SELUMA — Instruktur Safety Riding Astra Motor Bengkulu, Noval Yunaidi, membeberkan sejumlah pelanggaran yang masih jamak ditemui di jalan raya Bengkulu saat memberikan materi di SMKN 3 Seluma. Kebiasaan seperti tidak mengenakan helm, berkendara melawan arus, hingga memacu kendaraan dengan kecepatan tinggi disebut sebagai pemicu utama kecelakaan.
“Sebagian besar kecelakaan lalu lintas disebabkan oleh kelalaian pengendara. Karena itu penting menjaga jarak aman, memperhatikan kondisi lalu lintas, dan memastikan perlengkapan berkendara lengkap sebelum digunakan,” ujar Noval di hadapan para siswa.

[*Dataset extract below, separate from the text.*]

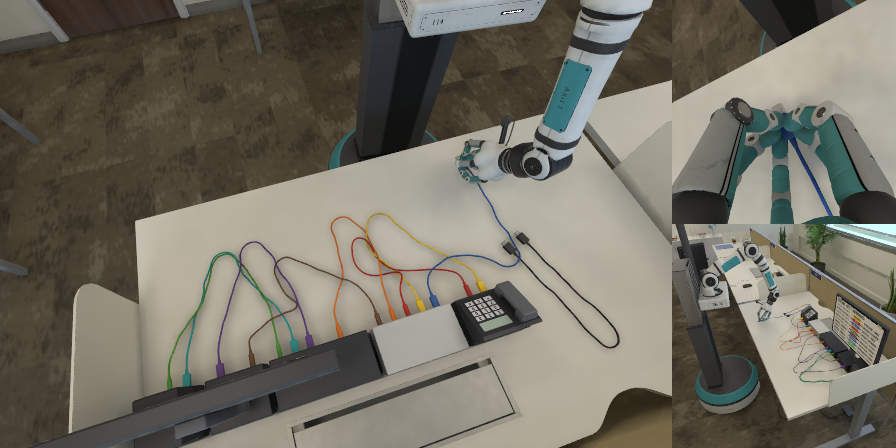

Empat Faktor Risiko yang Masih Diabaikan Pengendara Muda
Dalam sesi edukasi, Noval menyoroti empat pelanggaran yang paling sering dilakukan masyarakat Bengkulu. Pertama, tidak menggunakan helm saat berkendara. Kedua, tidak membawa Surat Izin Mengemudi (SIM) dan Surat Tanda Nomor Kendaraan (STNK). Ketiga, berkendara dengan kecepatan tinggi di kawasan padat penduduk. Keempat, nekat melawan arus lalu lintas demi mempersingkat waktu.

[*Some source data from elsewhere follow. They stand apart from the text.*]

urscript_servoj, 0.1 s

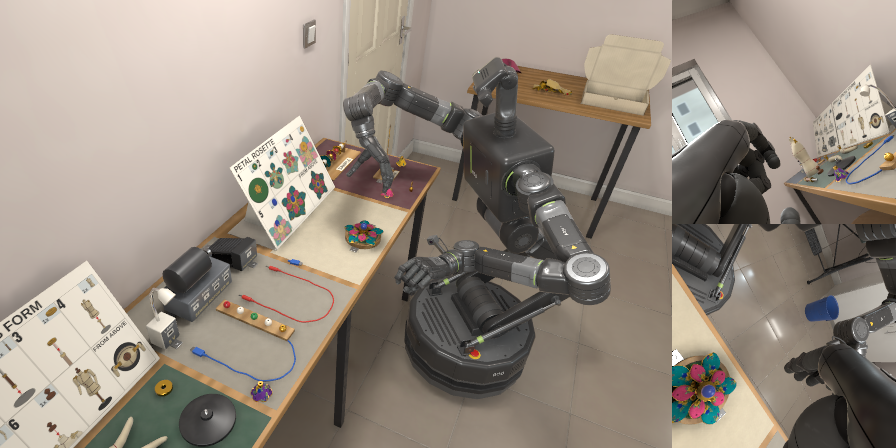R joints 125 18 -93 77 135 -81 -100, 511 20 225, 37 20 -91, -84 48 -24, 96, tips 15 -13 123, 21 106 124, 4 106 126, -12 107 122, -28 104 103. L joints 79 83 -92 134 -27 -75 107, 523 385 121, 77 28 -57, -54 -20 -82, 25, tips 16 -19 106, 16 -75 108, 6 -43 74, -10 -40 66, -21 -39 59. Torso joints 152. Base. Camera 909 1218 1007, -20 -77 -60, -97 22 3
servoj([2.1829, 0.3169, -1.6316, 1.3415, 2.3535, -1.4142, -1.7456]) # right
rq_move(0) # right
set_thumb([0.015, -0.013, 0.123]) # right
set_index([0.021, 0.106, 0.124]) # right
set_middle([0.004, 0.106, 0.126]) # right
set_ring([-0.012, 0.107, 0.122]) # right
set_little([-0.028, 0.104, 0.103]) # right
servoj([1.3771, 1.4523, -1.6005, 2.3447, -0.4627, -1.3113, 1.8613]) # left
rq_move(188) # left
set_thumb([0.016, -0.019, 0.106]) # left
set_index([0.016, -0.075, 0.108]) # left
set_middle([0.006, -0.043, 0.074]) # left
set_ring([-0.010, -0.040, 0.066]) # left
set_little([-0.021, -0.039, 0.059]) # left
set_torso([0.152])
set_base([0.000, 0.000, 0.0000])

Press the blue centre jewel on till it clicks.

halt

Menurutnya, kebiasaan-kebiasaan tersebut sangat berisiko dan menjadi faktor utama terjadinya kecelakaan di jalan raya. Padahal, sebagian besar insiden bisa dicegah jika pengendara disiplin sejak awal.
Pelajar Tak Cukup Hanya Tahu Aturan, Harus Jadi Teladan
Astra Motor Bengkulu tidak sekadar memberikan teori. Para siswa juga dibekali tips praktis: memastikan kondisi fisik dan emosi stabil sebelum naik motor, memeriksa tekanan ban dan rem, hingga selalu mengenakan perlengkapan keselamatan seperti jakut dan sarung tangan.

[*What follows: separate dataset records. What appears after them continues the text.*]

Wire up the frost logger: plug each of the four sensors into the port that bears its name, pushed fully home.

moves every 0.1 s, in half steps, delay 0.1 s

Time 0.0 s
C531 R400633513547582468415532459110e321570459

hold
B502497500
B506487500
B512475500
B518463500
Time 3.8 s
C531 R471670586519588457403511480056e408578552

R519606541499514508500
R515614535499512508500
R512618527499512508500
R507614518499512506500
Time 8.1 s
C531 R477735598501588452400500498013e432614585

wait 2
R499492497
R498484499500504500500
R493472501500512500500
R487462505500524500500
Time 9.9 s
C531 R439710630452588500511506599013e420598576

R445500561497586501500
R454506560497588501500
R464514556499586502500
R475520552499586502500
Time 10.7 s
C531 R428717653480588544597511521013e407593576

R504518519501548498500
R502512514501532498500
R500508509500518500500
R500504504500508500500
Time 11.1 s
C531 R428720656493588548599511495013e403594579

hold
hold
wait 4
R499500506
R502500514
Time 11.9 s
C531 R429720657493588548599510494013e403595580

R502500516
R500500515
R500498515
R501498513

Antusiasme siswa terlihat tinggi selama kegiatan berlangsung. Mereka aktif bertanya dan mencoba simulasi teknik pengereman serta cara mengambil sudut pandang aman saat di tikungan. “Kami berharap para pelajar tidak hanya menjadi pengguna jalan, tetapi juga pelopor keselamatan di jalan raya,” pungkas Noval.
Kegiatan ini merupakan bagian dari kampanye #Cari_Aman yang digagas Astra Motor secara nasional. Di Bengkulu, program tersebut menyasar sekolah-sekolah binaan sebagai upaya menekan angka kecelakaan yang masih didominasi oleh pelajar dan pemula.